The link provided leads to a general documentation page, not a concrete passage.
The current documentation of the NLLLoss still generates a vague understanding of how the weights for classes are perceived.
For instance, as per text on this docspage, NLLLoss — PyTorch 2.1 documentation
the function is calculated from input with |C| rows whose values are purportedly softmax probabilities for each of the |C| classes. It is natural to suppose that the i_th element of the weights vector passed to
loss would match the values i_th column of input.

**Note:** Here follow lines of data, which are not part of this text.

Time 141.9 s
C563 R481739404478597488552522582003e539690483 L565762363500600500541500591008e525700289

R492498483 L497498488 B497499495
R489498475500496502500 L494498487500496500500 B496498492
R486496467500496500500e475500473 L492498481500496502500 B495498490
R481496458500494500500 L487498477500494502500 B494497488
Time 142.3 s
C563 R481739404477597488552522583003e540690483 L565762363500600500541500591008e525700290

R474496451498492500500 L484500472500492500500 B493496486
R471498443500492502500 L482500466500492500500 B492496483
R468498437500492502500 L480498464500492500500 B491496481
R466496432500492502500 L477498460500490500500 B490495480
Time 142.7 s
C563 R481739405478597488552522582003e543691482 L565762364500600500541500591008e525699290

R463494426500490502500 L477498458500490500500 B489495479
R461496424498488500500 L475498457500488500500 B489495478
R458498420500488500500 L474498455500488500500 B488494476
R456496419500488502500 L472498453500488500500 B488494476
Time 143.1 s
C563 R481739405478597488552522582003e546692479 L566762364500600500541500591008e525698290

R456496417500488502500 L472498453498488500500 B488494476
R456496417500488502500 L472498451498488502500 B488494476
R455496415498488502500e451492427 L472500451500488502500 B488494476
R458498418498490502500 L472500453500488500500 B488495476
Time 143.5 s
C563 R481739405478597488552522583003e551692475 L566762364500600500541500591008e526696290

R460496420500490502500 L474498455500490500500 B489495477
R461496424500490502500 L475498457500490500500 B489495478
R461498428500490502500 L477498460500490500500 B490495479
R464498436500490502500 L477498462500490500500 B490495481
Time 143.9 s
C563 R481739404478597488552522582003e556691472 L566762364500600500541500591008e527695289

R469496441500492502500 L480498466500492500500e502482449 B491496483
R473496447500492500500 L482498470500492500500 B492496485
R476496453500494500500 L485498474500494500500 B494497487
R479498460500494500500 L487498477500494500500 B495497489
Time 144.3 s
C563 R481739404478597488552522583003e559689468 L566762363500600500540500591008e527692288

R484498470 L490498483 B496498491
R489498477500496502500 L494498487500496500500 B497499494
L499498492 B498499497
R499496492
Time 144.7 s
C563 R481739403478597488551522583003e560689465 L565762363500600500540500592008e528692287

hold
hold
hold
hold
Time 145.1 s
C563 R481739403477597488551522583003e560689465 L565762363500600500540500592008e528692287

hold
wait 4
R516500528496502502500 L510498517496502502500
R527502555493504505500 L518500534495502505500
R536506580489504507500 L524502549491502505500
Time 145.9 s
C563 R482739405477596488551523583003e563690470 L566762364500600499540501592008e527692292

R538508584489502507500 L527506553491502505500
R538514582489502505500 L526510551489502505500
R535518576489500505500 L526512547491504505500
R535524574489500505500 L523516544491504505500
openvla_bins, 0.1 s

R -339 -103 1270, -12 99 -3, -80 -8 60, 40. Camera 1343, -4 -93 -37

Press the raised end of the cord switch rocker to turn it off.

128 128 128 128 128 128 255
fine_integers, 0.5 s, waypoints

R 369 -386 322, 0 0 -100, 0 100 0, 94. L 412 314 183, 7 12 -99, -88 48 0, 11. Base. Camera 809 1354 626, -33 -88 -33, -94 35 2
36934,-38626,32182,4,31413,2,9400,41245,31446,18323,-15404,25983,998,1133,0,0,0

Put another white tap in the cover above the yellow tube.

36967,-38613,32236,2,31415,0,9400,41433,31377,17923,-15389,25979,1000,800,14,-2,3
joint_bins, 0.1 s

But the torch NN modules do not explicitly indicate which final layer units (i.e. which columns of input to the loss) are related to which classes.
So which principle does torch utilise to map the weights onto classes in an arbitrary problem setup?
In my case, the weights are [0, 1] and after some trials it is now self-evident to me that the first element in weights pertains to class 0 and the second element pertains to class 1. But that’s probably the most simple case with the least ambiguity.
The reply of @done1892 in this post
gives an example for the classification problem with classes [0…4] and the author of the current post considered an example of classification with classes [0…10].
But here, the classes do not contain negative values and they are well ordered.
In a more general situation (e.g. with classes [-11, 0, 4]) would torch assign the weights to classes in an ascending manner, i.e. w1 to ‘’-11", w2 to “0”, w3 to “4”?
Thanks in advance for your response.